Chernoff's inequality states that, for any random variable $y$, $$ p(y\geq t) <= \exp(-\phi_y^*(t))\\ \text{where } \phi_y^* = \sup\limits_{\lambda \geq 0} \lambda t-\log({\bf E}(\exp(\lambda y))) $$
Now, in case of normal distribution with 0 mean and $\sigma^2$ variance, the book says $\log({\bf E}(\exp(\lambda y))) = {\lambda^2\sigma^2}/{2}$.
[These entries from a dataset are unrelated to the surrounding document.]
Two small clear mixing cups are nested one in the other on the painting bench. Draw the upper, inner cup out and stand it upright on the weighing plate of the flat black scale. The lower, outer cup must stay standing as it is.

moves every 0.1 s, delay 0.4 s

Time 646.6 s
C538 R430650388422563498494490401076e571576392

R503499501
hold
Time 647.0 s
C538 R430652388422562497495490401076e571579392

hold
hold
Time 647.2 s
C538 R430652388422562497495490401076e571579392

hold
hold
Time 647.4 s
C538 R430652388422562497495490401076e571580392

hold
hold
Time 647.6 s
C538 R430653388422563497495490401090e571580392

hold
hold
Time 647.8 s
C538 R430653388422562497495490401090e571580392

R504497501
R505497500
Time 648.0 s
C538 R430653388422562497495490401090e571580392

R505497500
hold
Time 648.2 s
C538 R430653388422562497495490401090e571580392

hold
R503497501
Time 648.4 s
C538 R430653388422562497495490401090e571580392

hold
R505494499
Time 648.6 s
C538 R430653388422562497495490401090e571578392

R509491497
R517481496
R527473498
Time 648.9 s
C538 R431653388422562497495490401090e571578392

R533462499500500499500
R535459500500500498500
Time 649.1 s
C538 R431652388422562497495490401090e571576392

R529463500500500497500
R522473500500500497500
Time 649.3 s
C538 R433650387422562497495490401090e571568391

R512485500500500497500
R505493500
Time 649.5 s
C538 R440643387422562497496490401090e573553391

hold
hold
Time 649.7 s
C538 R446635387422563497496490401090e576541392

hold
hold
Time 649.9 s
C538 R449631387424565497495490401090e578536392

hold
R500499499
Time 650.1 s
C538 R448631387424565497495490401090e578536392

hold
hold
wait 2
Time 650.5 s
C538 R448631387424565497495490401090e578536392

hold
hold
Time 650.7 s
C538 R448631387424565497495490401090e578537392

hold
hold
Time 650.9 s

I did not get this part. How they derived the expression for ${\bf E}(\exp(\lambda y))$
Let $X$ be a Gaussian distribution with mean 0 and variance 1, i.e. with density $f(x)=\frac{1}{\sqrt{2\pi}} e^{-\frac{x^2}{2}}$. Then $$ \mathbb{E}[e^{\lambda X}] = \int_\mathbb{R} e^{\lambda x} \frac{1}{\sqrt{2\pi}} e^{-\frac{x^2}{2}} dx = e^{\frac{\lambda^2}{2}} \int_\mathbb{R} \frac{1}{\sqrt{2\pi}} e^{-\frac{\lambda^2}{2} +\lambda x -\frac{x^2}{2}} dx\\ = e^{\frac{\lambda^2}{2}} \int_\mathbb{R} \frac{1}{\sqrt{2\pi}} e^{-\frac{1}{2}(x -\lambda)^2} dx = e^{\frac{\lambda^2}{2}} \int_\mathbb{R} \frac{1}{\sqrt{2\pi}} e^{-\frac{1}{2} y^2} dy = e^{\frac{\lambda^2}{2}}$$ Where I used the change of variables $y=x-\lambda$ and the fact that $$\int_\mathbb{R} \frac{1}{\sqrt{2\pi}} e^{-\frac{1}{2} y^2} dy =1$$ Now in the case instead that $X$ has variance $\sigma^2$, recall that it can be written as $X=\sigma Z$ where $Z$ is a Gaussian with variance 1, therefore $$\mathbb{E}[e^{\lambda X}] = \mathbb{E}[e^{\lambda\sigma Z}] = e^{\frac{\lambda^2\sigma^2}{2}}$$ by the previous calculation.